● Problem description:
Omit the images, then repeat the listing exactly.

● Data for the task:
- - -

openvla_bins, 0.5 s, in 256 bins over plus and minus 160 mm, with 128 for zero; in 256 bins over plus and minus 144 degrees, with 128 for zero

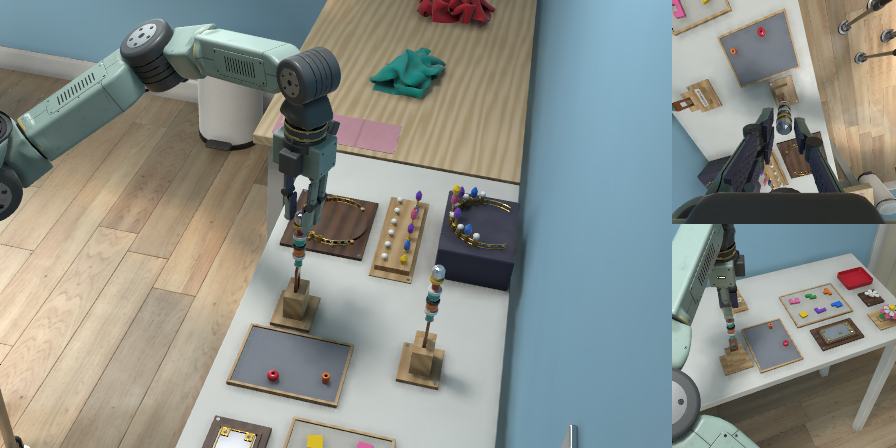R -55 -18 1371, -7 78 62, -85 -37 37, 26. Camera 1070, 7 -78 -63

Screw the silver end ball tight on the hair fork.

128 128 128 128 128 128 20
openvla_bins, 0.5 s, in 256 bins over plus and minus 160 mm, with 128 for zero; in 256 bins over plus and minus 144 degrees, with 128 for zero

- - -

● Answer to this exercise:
openvla_bins, 0.5 s, in 256 bins over plus and minus 160 mm, with 128 for zero; in 256 bins over plus and minus 144 degrees, with 128 for zero

R -55 -18 1371, -7 78 62, -85 -37 37, 26. Camera 1070, 7 -78 -63

Screw the silver end ball tight on the hair fork.

128 128 128 128 128 128 20
openvla_bins, 0.5 s, in 256 bins over plus and minus 160 mm, with 128 for zero; in 256 bins over plus and minus 144 degrees, with 128 for zero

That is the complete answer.